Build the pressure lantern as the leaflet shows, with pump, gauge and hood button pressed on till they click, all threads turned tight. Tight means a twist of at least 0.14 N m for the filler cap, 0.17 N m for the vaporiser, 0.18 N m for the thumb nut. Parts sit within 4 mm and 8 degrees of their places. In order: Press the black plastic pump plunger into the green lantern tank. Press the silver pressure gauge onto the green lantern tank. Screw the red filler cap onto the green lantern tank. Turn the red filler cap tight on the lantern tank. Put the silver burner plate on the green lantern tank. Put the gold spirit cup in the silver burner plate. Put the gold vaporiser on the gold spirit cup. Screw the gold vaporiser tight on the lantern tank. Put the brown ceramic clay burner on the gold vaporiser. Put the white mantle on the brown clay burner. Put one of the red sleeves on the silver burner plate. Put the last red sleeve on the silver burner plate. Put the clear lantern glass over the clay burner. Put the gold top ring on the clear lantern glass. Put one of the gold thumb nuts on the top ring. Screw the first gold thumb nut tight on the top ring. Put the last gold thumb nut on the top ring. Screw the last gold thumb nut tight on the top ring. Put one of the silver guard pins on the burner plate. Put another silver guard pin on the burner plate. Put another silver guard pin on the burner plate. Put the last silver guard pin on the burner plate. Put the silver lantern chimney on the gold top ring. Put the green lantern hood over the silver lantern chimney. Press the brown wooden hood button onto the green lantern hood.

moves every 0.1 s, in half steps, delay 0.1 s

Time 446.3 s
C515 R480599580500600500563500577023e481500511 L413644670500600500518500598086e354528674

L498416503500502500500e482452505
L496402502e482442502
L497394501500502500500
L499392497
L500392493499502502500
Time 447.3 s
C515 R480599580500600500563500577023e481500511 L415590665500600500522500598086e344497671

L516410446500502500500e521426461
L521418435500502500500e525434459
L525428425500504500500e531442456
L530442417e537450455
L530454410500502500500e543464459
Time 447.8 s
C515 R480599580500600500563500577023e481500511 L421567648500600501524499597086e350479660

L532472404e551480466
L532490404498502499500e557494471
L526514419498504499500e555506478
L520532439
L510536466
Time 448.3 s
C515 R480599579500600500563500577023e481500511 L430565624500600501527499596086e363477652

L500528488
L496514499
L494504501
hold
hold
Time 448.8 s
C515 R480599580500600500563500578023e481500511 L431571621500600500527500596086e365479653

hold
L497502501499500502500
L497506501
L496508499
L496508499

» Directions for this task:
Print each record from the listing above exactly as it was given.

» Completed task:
Build the pressure lantern as the leaflet shows, with pump, gauge and hood button pressed on till they click, all threads turned tight. Tight means a twist of at least 0.14 N m for the filler cap, 0.17 N m for the vaporiser, 0.18 N m for the thumb nut. Parts sit within 4 mm and 8 degrees of their places. In order: Press the black plastic pump plunger into the green lantern tank. Press the silver pressure gauge onto the green lantern tank. Screw the red filler cap onto the green lantern tank. Turn the red filler cap tight on the lantern tank. Put the silver burner plate on the green lantern tank. Put the gold spirit cup in the silver burner plate. Put the gold vaporiser on the gold spirit cup. Screw the gold vaporiser tight on the lantern tank. Put the brown ceramic clay burner on the gold vaporiser. Put the white mantle on the brown clay burner. Put one of the red sleeves on the silver burner plate. Put the last red sleeve on the silver burner plate. Put the clear lantern glass over the clay burner. Put the gold top ring on the clear lantern glass. Put one of the gold thumb nuts on the top ring. Screw the first gold thumb nut tight on the top ring. Put the last gold thumb nut on the top ring. Screw the last gold thumb nut tight on the top ring. Put one of the silver guard pins on the burner plate. Put another silver guard pin on the burner plate. Put another silver guard pin on the burner plate. Put the last silver guard pin on the burner plate. Put the silver lantern chimney on the gold top ring. Put the green lantern hood over the silver lantern chimney. Press the brown wooden hood button onto the green lantern hood.

moves every 0.1 s, in half steps, delay 0.1 s

Time 446.3 s
C515 R480599580500600500563500577023e481500511 L413644670500600500518500598086e354528674

L498416503500502500500e482452505
L496402502e482442502
L497394501500502500500
L499392497
L500392493499502502500
Time 447.3 s
C515 R480599580500600500563500577023e481500511 L415590665500600500522500598086e344497671

L516410446500502500500e521426461
L521418435500502500500e525434459
L525428425500504500500e531442456
L530442417e537450455
L530454410500502500500e543464459
Time 447.8 s
C515 R480599580500600500563500577023e481500511 L421567648500600501524499597086e350479660

L532472404e551480466
L532490404498502499500e557494471
L526514419498504499500e555506478
L520532439
L510536466
Time 448.3 s
C515 R480599579500600500563500577023e481500511 L430565624500600501527499596086e363477652

L500528488
L496514499
L494504501
hold
hold
Time 448.8 s
C515 R480599580500600500563500578023e481500511 L431571621500600500527500596086e365479653

hold
L497502501499500502500
L497506501
L496508499
L496508499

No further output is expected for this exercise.